Ma’s regular appearances started after a party meeting in March when Kim Jong Un set forth his “joint economic development and nuclear power state” policy directive.

That followed an announcement by Kim in April 2012 that the time had come to “enable our people… to live without tightening their belts any longer”.

Another speech this year stressing the importance of economic development was followed by the appointment of former premier Pak Pong Ju, a career technocrat, to a top cabinet post.

Still, the North faces a huge task to convince investors to come. Previous attempts to set up special enterprise zones to woo Chinese and other foreign investors have largely failed.
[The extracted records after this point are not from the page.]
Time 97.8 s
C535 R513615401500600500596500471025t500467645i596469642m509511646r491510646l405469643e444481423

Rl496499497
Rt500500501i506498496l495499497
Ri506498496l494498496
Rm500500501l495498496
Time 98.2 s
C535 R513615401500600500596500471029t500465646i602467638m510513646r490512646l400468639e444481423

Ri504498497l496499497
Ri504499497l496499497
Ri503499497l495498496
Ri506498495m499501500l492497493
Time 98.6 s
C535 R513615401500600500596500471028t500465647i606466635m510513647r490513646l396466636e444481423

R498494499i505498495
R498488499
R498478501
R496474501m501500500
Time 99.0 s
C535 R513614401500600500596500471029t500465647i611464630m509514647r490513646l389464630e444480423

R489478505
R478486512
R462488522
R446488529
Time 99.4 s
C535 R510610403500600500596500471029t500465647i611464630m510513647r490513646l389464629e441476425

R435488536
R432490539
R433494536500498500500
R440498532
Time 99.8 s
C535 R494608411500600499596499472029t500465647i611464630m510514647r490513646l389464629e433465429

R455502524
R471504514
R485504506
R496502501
Spats with Seoul and the shooting of a South Korean tourist prompted South Korea in 2008 to pull out of the Mount Kumgang tourist park. Earlier this year, the North shuttered a business park on the border with South Korea as tensions between the two countries rose. It later reopened in September.

Major Chinese investor Xiyang Group staged a rare public attack on a country it described as a “nightmare” to do business in after its assets were confiscated in 2012.
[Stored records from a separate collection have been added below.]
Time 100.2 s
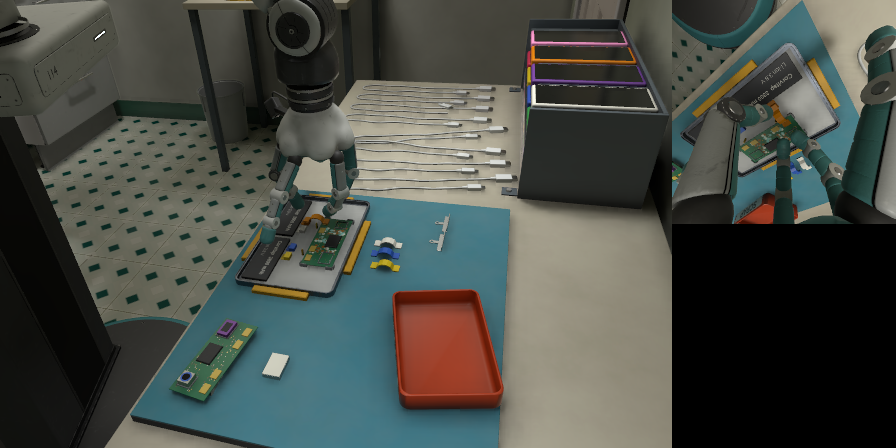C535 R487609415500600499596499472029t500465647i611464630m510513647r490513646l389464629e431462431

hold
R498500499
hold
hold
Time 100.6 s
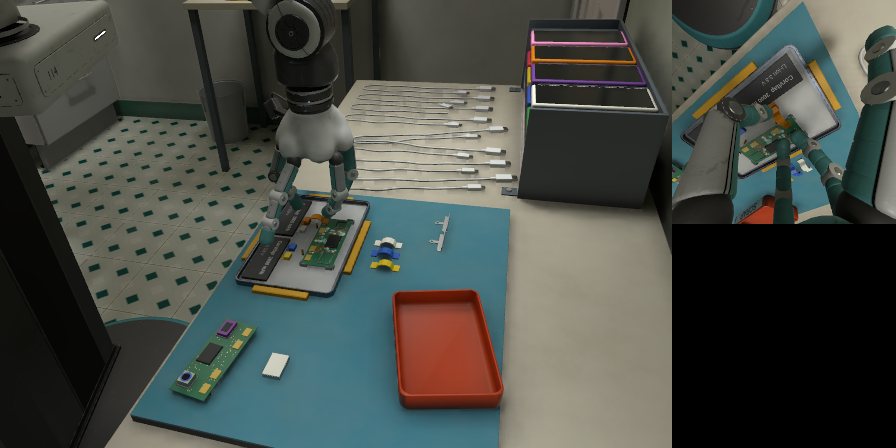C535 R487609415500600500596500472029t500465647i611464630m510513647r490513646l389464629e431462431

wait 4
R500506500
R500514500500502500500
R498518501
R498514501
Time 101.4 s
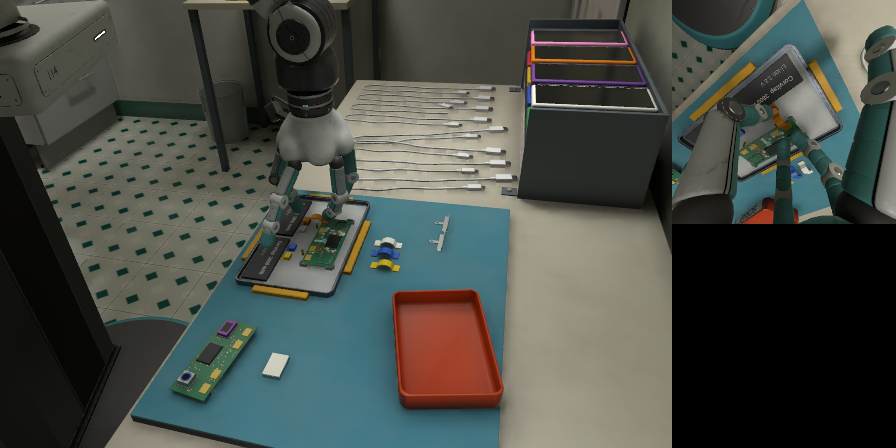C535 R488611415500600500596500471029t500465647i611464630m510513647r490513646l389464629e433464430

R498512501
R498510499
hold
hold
Despite all the negatives, Kim, the South Korean businessman, said his group would invest if there were opportunities.

He cited plans to lay a new highway and a modern rail link between Kaesong, the North-South industrial park and the North Korean city of Sinuiju on the Chinese border, funded by China in return for mining rights in the North.

Such plans could not be independently confirmed.
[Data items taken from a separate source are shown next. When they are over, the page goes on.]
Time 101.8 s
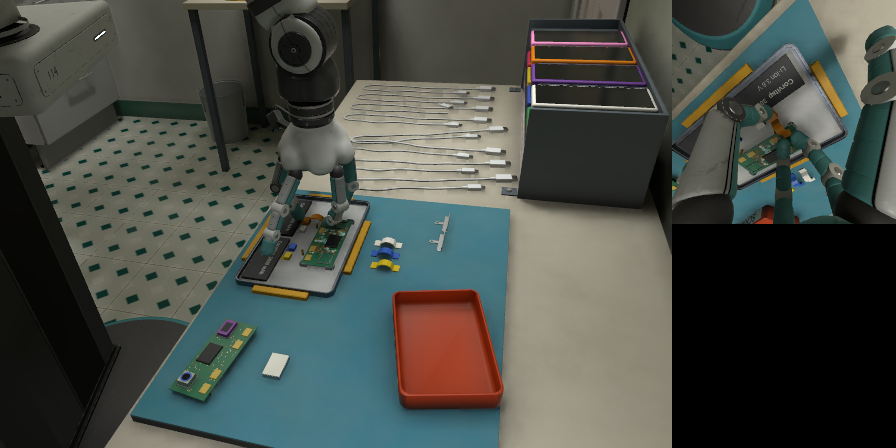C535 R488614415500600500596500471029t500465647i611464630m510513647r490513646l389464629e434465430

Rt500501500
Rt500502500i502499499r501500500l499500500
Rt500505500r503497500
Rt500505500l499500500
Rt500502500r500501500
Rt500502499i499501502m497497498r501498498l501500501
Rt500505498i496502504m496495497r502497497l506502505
“There are fairly clear indications that the focus has shifted from the military to the party. And the new policy inevitably means more openness, which has to be an expression of confidence by Kim Jong Un,” said Kim.

CRANES DOT THE SKYLINE

Meanwhile construction proceeds apace. Recent visitors to the North have seen cranes and steel girders jutting out from freshly poured concrete on the site of a new terminal building at the main airstrip that serves Pyongyang.

For decades, ageing airport infrastructure had trouble keeping the luggage pickups moving, the visitors said.

Beyond the capital, small villages and towns are also getting a facelift, much of it outside state media coverage.

“In addition to the ongoing construction work in Pyongyang, new buildings are also appearing here and there in the countryside, though on a less monumental scale than the capital,” a diplomat who recently visited North Korea told Reuters.

Kim himself has sharply increased public activities related to economics and sport in the first nine months of the year, relative to visits to military units, according to data compiled by the South’s Unification Ministry, which is in charge of inter-Korean relations.

Some things, however, don’t change. North Korea’s KCNA news agency still hurls abuse at South Korean President Park Geun-hye on a daily basis.

Satellite imagery also appears to show the North is pushing ahead with preparations for a fourth nuclear test and a new missile launch, indicating Kim may still need to bolster his legitimacy as a military leader.